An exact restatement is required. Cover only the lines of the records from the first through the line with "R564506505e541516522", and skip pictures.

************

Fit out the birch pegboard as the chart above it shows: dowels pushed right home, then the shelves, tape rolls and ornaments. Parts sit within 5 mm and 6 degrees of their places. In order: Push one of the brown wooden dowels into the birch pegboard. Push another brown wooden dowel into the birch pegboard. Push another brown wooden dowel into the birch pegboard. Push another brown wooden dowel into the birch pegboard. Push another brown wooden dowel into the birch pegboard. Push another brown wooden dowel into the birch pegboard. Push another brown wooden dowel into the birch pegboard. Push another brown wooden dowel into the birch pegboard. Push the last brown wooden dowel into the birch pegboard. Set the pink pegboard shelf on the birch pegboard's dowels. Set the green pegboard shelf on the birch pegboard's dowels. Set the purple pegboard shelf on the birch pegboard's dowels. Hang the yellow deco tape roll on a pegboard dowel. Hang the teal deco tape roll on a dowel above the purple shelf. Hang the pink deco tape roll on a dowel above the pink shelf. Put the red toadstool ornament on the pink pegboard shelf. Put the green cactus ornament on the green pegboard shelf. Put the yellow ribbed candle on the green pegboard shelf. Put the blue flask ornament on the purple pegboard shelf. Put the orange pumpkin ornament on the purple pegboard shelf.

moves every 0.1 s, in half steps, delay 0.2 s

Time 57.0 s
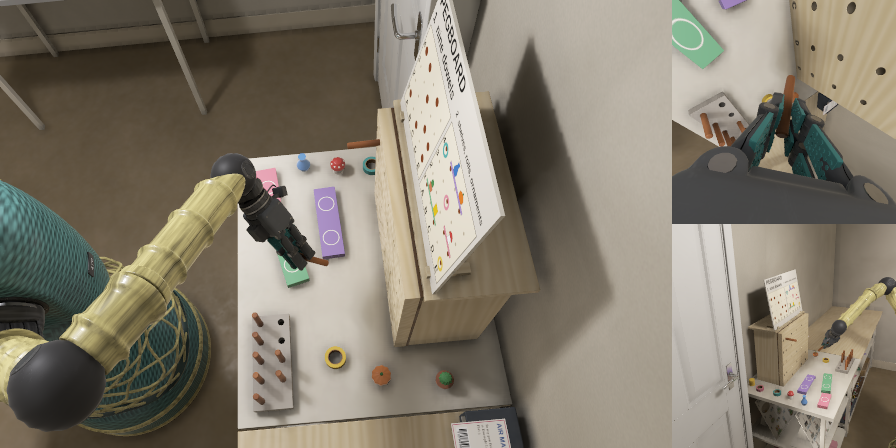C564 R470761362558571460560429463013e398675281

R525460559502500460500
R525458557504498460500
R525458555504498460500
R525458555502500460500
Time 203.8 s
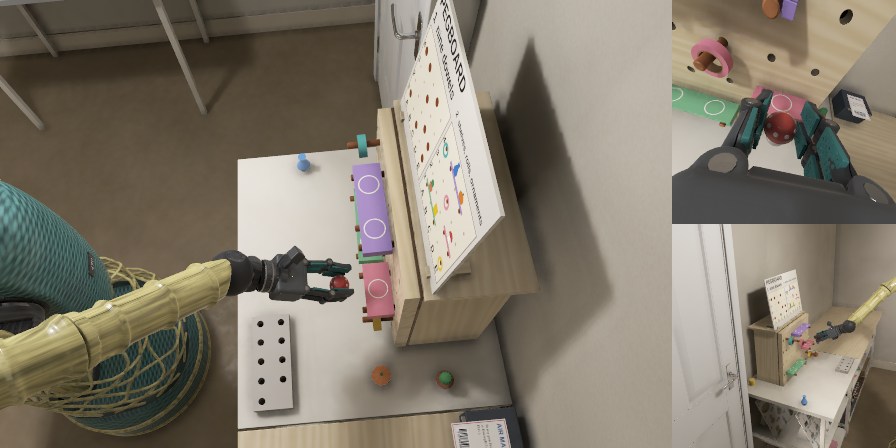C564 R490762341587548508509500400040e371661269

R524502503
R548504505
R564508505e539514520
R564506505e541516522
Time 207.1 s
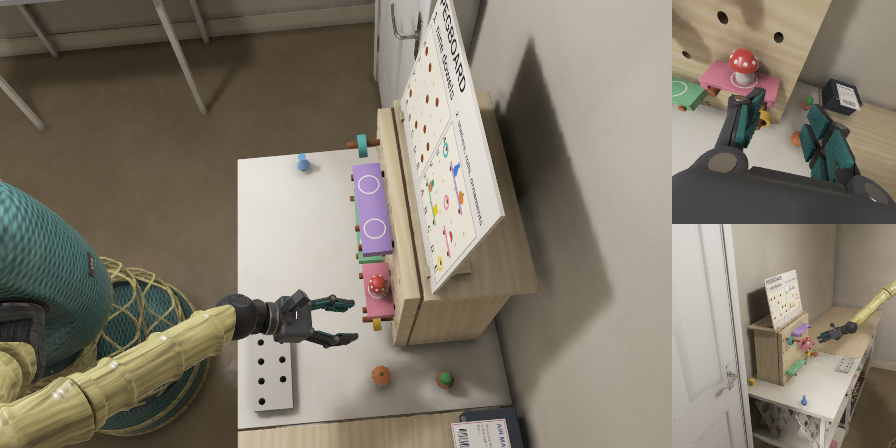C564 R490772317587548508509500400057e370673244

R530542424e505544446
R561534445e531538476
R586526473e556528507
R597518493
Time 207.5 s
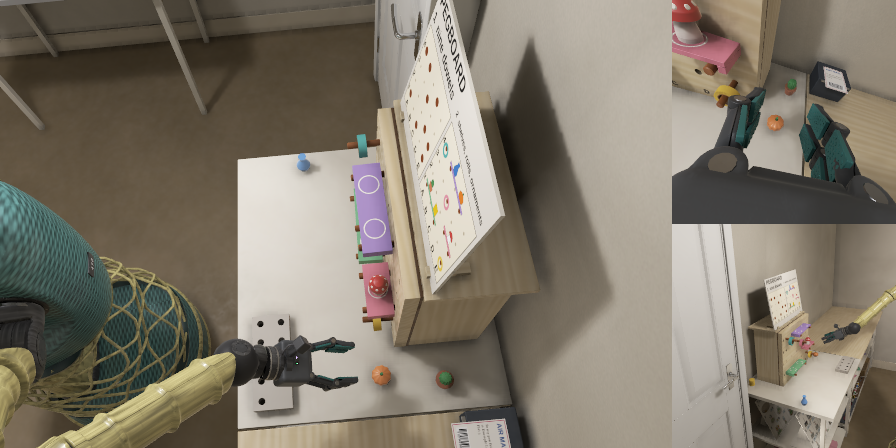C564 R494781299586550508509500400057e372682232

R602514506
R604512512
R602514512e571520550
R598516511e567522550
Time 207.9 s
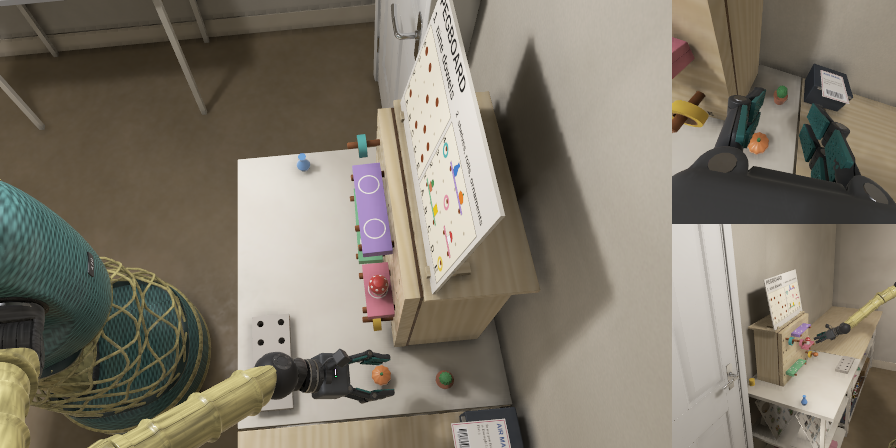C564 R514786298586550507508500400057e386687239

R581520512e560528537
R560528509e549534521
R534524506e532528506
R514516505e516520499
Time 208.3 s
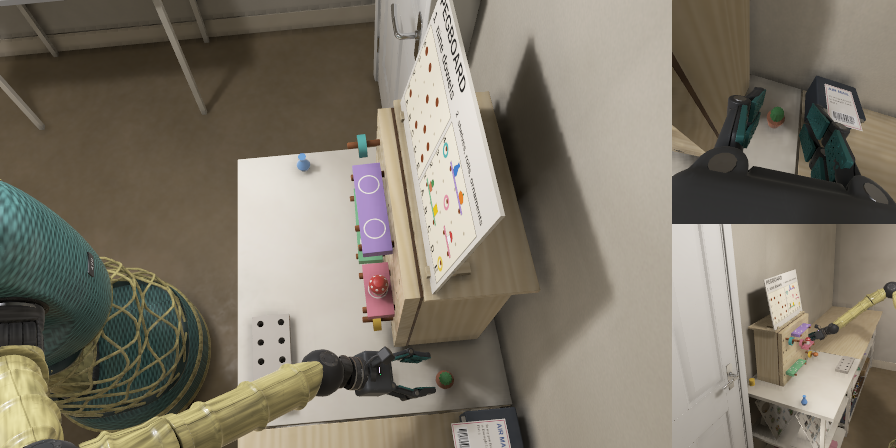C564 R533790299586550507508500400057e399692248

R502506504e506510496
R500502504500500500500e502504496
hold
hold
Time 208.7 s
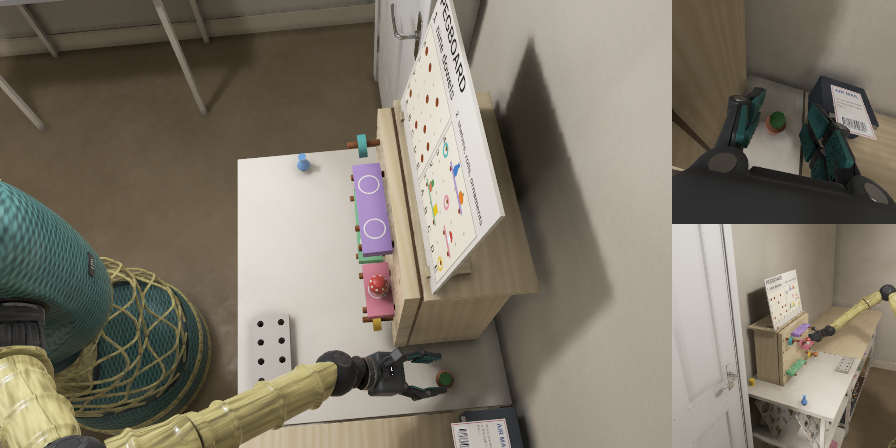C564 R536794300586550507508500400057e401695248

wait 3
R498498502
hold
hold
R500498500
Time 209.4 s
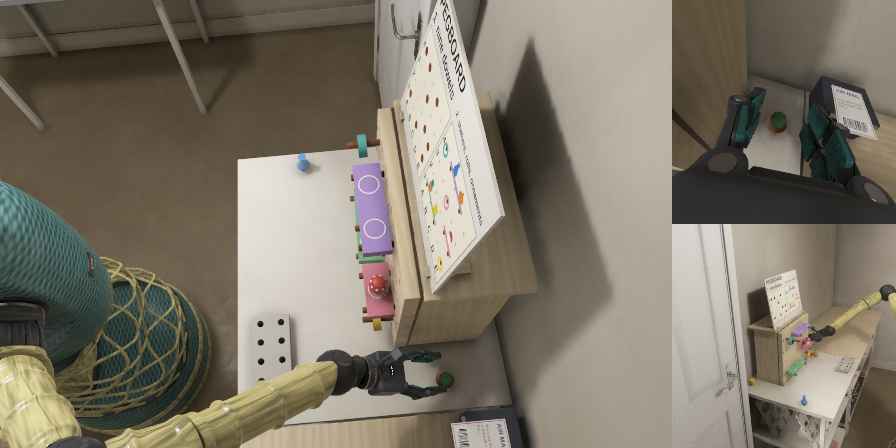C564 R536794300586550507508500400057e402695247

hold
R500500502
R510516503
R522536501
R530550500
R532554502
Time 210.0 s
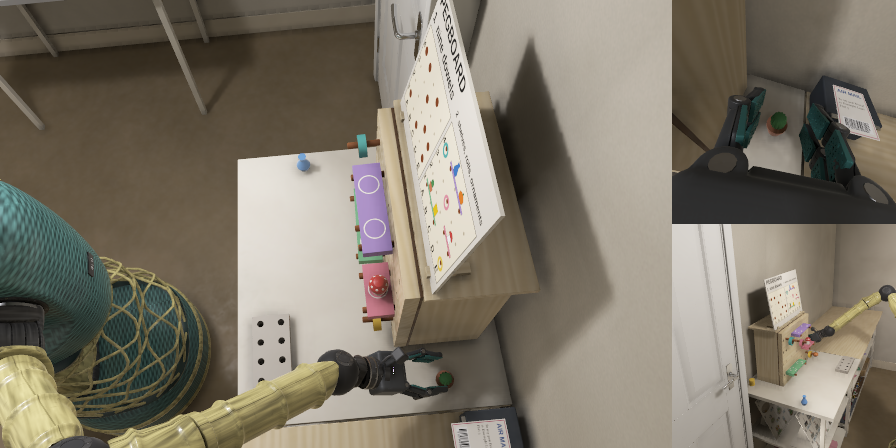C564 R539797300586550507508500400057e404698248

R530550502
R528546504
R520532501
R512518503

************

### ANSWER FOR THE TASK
Fit out the birch pegboard as the chart above it shows: dowels pushed right home, then the shelves, tape rolls and ornaments. Parts sit within 5 mm and 6 degrees of their places. In order: Push one of the brown wooden dowels into the birch pegboard. Push another brown wooden dowel into the birch pegboard. Push another brown wooden dowel into the birch pegboard. Push another brown wooden dowel into the birch pegboard. Push another brown wooden dowel into the birch pegboard. Push another brown wooden dowel into the birch pegboard. Push another brown wooden dowel into the birch pegboard. Push another brown wooden dowel into the birch pegboard. Push the last brown wooden dowel into the birch pegboard. Set the pink pegboard shelf on the birch pegboard's dowels. Set the green pegboard shelf on the birch pegboard's dowels. Set the purple pegboard shelf on the birch pegboard's dowels. Hang the yellow deco tape roll on a pegboard dowel. Hang the teal deco tape roll on a dowel above the purple shelf. Hang the pink deco tape roll on a dowel above the pink shelf. Put the red toadstool ornament on the pink pegboard shelf. Put the green cactus ornament on the green pegboard shelf. Put the yellow ribbed candle on the green pegboard shelf. Put the blue flask ornament on the purple pegboard shelf. Put the orange pumpkin ornament on the purple pegboard shelf.

moves every 0.1 s, in half steps, delay 0.2 s

Time 57.0 s
C564 R470761362558571460560429463013e398675281

R525460559502500460500
R525458557504498460500
R525458555504498460500
R525458555502500460500
Time 203.8 s
C564 R490762341587548508509500400040e371661269

R524502503
R548504505
R564508505e539514520
R564506505e541516522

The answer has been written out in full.